Preparing to run sherpa their race, I knew this weekend was going to be incredible. A blur. And, honestly? Work. I knew it would take a lot of support, planning and running around to help make this happen for her. To help keep her calm (even with a near-Healthy Bites disaster!!). To make sure she felt ready. To carry her big ass bag of post-race needs as M and I hoofed it miles and miles and more miles to the start, mile 8, mile 15 and mile 26.2 to run sherpa our asses off (and freeze them off too!!). And to allow her to ‘be on first.’

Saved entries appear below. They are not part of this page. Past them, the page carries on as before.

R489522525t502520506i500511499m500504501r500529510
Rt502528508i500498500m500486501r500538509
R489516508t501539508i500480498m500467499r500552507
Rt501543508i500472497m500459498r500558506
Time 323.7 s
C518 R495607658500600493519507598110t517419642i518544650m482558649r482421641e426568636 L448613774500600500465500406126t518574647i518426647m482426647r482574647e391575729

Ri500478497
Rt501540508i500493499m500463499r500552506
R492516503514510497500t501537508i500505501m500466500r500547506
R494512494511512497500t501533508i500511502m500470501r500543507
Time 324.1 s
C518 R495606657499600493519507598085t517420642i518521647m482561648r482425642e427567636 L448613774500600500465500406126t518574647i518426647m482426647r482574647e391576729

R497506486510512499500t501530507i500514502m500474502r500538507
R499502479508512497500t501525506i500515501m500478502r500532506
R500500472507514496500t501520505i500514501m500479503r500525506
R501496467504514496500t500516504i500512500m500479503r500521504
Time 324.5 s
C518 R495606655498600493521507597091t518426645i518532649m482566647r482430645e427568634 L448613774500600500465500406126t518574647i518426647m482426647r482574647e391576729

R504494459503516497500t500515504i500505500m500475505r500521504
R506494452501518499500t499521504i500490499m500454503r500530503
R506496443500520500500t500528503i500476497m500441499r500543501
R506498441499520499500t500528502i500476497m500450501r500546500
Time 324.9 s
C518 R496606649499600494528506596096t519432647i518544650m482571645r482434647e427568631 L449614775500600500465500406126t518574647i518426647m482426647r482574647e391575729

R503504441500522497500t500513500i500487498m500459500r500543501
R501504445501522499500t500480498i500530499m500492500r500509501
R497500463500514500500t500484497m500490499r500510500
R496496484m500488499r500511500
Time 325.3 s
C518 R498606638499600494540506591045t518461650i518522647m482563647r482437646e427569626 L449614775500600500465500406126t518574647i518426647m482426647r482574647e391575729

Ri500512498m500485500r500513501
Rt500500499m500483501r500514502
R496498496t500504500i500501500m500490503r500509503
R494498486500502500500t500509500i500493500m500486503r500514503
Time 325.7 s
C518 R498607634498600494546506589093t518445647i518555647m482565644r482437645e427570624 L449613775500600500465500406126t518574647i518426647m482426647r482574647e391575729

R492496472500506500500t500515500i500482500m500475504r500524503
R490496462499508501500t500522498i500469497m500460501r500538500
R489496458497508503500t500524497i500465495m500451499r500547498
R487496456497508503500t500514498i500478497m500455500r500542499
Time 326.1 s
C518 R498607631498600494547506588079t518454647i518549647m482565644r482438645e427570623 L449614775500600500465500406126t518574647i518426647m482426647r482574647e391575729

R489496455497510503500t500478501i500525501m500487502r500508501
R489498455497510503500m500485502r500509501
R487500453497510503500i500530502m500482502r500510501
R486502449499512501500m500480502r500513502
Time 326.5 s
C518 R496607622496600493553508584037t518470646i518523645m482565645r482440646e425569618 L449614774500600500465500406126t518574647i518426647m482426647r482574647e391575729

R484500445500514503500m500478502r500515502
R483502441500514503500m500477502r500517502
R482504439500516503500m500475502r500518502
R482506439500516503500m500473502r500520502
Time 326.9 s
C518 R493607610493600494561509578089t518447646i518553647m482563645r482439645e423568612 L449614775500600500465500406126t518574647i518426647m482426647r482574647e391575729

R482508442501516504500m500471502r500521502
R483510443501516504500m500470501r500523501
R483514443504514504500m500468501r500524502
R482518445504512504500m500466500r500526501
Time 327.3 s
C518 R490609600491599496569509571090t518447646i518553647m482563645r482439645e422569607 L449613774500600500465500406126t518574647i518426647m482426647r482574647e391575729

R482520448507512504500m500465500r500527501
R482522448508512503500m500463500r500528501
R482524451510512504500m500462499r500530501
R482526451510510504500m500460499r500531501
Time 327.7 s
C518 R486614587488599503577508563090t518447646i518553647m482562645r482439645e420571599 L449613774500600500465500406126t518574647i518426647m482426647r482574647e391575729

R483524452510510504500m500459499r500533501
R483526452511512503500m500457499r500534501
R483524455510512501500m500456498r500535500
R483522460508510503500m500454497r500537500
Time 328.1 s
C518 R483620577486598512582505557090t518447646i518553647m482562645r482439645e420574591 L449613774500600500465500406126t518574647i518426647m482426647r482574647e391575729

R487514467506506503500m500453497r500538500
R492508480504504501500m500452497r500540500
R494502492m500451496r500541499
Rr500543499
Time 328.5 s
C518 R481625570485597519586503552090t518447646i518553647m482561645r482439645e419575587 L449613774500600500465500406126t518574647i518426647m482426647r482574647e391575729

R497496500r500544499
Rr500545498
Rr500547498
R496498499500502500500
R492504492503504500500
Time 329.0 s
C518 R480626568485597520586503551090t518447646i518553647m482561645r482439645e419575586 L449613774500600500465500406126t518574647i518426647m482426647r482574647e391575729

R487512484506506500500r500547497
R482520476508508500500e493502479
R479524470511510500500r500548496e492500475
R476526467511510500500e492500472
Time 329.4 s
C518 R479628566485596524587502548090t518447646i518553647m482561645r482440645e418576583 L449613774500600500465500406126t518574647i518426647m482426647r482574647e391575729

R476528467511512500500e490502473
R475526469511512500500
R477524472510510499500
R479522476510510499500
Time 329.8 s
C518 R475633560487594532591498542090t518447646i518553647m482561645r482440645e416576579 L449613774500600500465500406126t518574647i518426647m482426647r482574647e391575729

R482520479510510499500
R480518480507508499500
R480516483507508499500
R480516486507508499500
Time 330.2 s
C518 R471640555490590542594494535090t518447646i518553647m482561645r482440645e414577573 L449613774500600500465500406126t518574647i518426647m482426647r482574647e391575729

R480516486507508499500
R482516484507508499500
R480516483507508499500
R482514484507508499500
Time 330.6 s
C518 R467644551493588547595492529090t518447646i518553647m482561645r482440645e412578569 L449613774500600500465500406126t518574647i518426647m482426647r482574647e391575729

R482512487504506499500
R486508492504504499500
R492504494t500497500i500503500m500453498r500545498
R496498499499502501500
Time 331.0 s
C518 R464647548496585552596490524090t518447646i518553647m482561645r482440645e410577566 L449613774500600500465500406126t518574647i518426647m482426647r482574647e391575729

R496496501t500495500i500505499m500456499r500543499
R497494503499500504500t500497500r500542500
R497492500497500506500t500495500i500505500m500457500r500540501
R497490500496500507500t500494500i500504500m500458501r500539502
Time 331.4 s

Not once did I feel like I wish I was out there running with her (okay, maybe once, when I realized I could have planned to hop in for a few miles to run alongside her! Hindsight.). Not once did I feel sad that we weren’t sharing this together. (because we were, truthfully!) I just felt pride, joy and happiness. Tweeting out updates left and right. Fielding texts and emails for updates and requests for pictures all morning long….gave me joy. I loved seeing her ‘on first’ and getting all of the support and love that she deserves.
And when she crossed that finish line, I think I may have rivaled how proud they both felt. As tears rolled down my cheeks and I shakily tweeted “Ahhhh there they go! Hand in hand!!!! #teamsutera #finish #runsherpa”, I was happy. Simply happy beyond words. And I still am.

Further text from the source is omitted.